Saito Yasuo, Sakamoto Mitsuo, Takizawa Satoru, Benno Yoshimi
Glico Dairy Products Co., Ltd., 2-14-1 Musashino, Akishima, Tokyo 196-0021, Japan.
FEMS Microbiol Lett. 2004 Feb 9;231(1):125-30. doi: 10.1016/S0378-1097(03)00951-0.
Real-time polymerase chain reaction (PCR) and nested reverse transcription (RT) PCR were applied to demonstrate the viability of lactobacilli in the feces of volunteers fed fermented milk containing lactobacilli. Two sets of specific primers and a TaqMan probe for real-time PCR were constructed using the S-layer gene as a target. After fermented milk ingestion, Lactobacillus helveticus GCL1001 was detected in the feces of 12 volunteers over a few days, with the maximum number being between 10(4.5) and 10(7.8) cells g(-1) of feces. Moreover, mRNA from this strain was detected in the feces of all volunteers by nested RT-PCR. The results show that these methods are applicable to the demonstration of bacterial viability in feces, and that ingested L. helveticus GCL1001 can survive through the gastrointestinal tract.

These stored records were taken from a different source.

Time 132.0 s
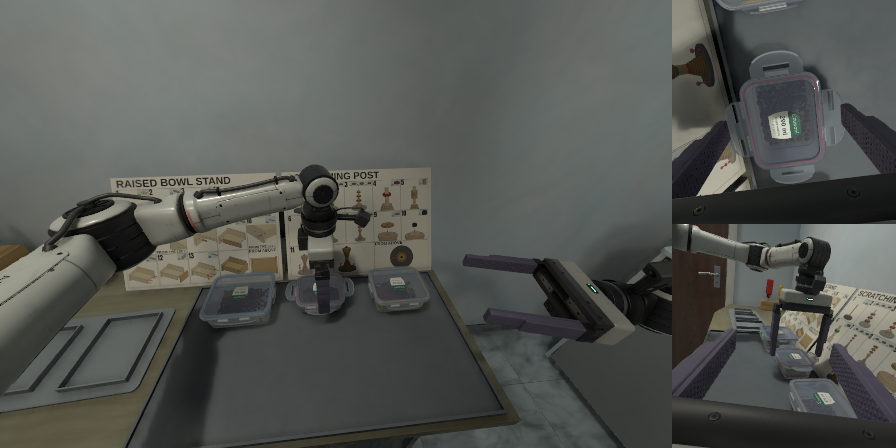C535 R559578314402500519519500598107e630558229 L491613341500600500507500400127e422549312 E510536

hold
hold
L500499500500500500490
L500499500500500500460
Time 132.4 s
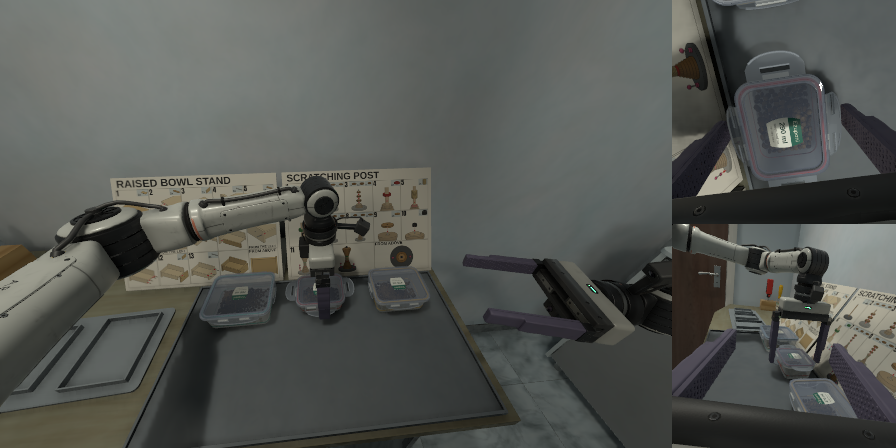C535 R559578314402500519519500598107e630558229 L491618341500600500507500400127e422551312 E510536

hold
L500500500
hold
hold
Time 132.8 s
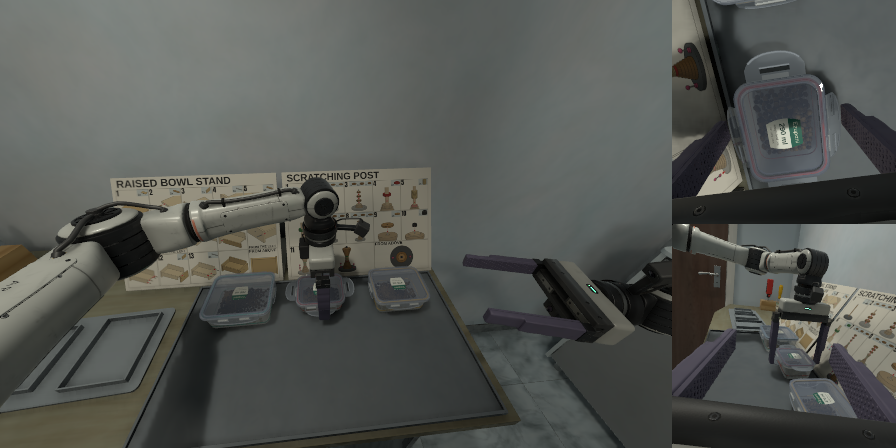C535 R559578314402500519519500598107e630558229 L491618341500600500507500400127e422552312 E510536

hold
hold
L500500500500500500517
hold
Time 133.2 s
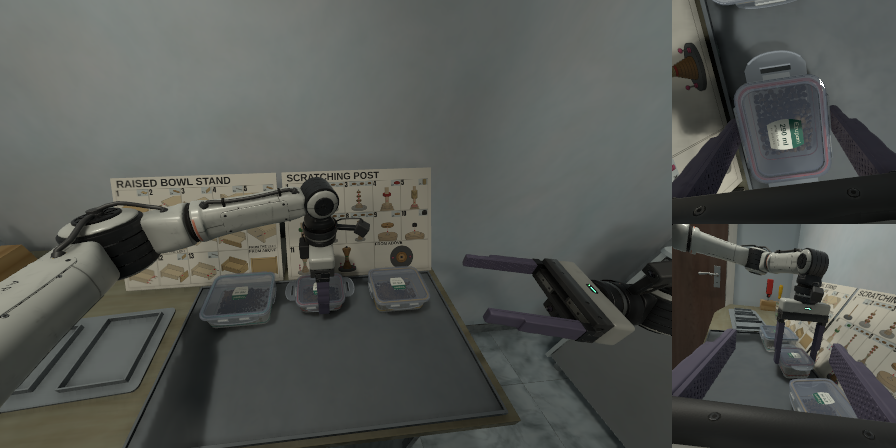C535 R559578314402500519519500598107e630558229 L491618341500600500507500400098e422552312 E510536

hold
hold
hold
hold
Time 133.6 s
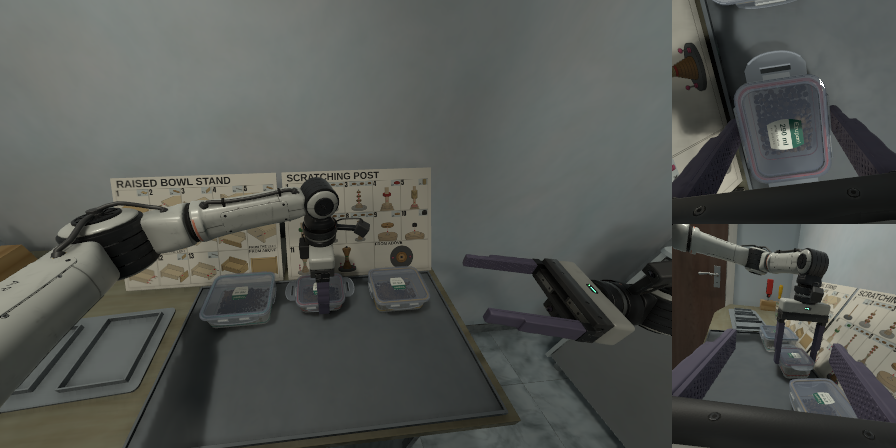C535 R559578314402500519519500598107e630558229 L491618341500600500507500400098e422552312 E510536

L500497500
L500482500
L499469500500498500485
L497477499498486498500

应用实时聚合酶链反应(PCR)和巢式逆转录(RT)PCR来证明食用含乳酸菌发酵乳的志愿者粪便中乳酸菌的生存能力。使用表层蛋白基因作为靶点构建了两组用于实时PCR的特异性引物和一个TaqMan探针。食用发酵乳后,在几天内于12名志愿者的粪便中检测到瑞士乳杆菌GCL1001,粪便中该菌的最大数量在每克粪便10(4.5)至10(7.8)个细胞之间。此外,通过巢式RT-PCR在所有志愿者的粪便中检测到了该菌株的mRNA。结果表明,这些方法适用于证明粪便中细菌的生存能力,并且摄入的瑞士乳杆菌GCL1001能够在胃肠道中存活。